= Edimmu =

Type of demon in Sumerian religion

The edimmu, read incorrectly sometimes as ekimmu, were a type of utukku in the Mesopotamian religion of Sumer, Akkad, Assyria and Babylonia, similar in nature to the preta of the Hindu religions or the jiangshi of Chinese mythology. They were envisioned as the ghosts of those who were not buried properly. They were considered vengeful toward the living and might possess people if they did not respect certain taboos, such as the prohibition against eating ox meat. They were thought to cause disease and inspire criminal behavior in the living, but could sometimes be appeased by funeral repasts or libations. The edimmu were also thought to be completely or nearly incorporeal, "wind" spirits that sucked the life out of the susceptible and the sleeping (most commonly the young).

== In modern fiction ==
===Games===
- The magazine Dragon #25 (May 1979) includes ekimmu in an article which describes them as a form of a vampire and give stats for them to use for Dungeons & Dragons. They are described as being able to stay invisible, even while they are attacking.
- The 1990 role-playing game "Night Life" offers Ekimmu as an NPC Race (and an optional selection for the player character's undead race selection at the start of the game).
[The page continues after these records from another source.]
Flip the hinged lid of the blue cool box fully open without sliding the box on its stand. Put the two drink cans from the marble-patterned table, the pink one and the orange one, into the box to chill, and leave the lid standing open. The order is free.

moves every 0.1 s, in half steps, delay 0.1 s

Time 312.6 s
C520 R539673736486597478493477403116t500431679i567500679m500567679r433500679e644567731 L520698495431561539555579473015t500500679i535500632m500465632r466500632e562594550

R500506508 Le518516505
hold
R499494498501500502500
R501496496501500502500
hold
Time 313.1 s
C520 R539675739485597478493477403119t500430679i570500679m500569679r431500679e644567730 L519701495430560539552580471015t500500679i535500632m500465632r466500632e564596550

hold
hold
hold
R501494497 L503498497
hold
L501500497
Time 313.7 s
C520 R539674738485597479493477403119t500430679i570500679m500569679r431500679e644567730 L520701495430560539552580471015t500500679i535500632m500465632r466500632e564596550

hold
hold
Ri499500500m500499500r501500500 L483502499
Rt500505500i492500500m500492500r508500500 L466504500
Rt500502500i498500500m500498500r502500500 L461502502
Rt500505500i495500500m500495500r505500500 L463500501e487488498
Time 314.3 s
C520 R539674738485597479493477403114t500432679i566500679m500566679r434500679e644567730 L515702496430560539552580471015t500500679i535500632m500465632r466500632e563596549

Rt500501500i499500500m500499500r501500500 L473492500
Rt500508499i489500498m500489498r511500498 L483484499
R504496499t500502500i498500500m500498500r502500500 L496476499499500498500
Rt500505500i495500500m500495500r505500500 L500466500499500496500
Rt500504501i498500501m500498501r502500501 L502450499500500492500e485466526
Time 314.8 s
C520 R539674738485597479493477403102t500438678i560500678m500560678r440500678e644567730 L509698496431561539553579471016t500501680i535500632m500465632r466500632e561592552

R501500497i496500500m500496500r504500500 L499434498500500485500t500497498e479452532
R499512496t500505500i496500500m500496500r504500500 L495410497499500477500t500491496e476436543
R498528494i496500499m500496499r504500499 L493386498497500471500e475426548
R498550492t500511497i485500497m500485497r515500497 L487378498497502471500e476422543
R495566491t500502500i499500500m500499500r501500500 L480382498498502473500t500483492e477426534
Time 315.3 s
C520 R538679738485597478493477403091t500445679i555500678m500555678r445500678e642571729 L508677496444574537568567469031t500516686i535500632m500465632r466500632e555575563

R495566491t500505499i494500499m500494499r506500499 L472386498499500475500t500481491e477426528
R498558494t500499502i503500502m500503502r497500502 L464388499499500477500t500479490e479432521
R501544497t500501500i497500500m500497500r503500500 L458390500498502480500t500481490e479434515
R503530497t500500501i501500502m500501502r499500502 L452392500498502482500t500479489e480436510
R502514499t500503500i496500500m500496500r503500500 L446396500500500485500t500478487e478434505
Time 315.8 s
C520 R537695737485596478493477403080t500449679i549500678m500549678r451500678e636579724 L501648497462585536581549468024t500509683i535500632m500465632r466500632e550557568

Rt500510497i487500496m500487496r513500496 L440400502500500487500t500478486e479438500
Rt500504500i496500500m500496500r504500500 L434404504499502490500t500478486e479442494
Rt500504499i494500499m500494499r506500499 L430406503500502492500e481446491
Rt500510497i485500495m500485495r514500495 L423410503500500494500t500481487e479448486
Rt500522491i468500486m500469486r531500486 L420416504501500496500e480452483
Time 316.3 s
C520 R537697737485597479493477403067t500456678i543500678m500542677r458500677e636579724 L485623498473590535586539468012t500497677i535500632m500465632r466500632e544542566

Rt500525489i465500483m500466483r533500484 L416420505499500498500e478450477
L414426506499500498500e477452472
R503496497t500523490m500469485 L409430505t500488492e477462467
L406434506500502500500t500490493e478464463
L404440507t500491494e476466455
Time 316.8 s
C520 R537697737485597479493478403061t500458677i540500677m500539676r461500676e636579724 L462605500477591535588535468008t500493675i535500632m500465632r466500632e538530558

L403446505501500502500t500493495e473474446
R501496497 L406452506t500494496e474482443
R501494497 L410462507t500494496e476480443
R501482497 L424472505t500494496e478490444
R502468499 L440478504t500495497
They are described as being created "when someone vows to look after the grave of the deceased and then fails to."
- The ekimmas are a species of vampires in the 2015 game The Witcher 3: The Wild Hunt. They are depicted as large bat-like bipedal creatures that can turn partially invisible and haunt dungeons and ruins.
- Edimmus are monsters featured in the videogame RuneScape. Notably, these monsters drop a small selection of items that play into the idea that they drain the life of their victims; necklaces or a component thereof that, when worn while the player attacks an enemy, have a chance to heal the player for a small amount.

===Graphic novel===

- In Hellblazer volume 22, Constantine is given the skin of a 200-year old ekimmu by another ekimmu named Julian who has taken on the appearance of a pre-teen British schoolgirl. He heats it up and makes a salve to rub on the scabs of a skin condition he gets because of something which happened in Liverpool. It is said to be similar to an opiate and helps the pain.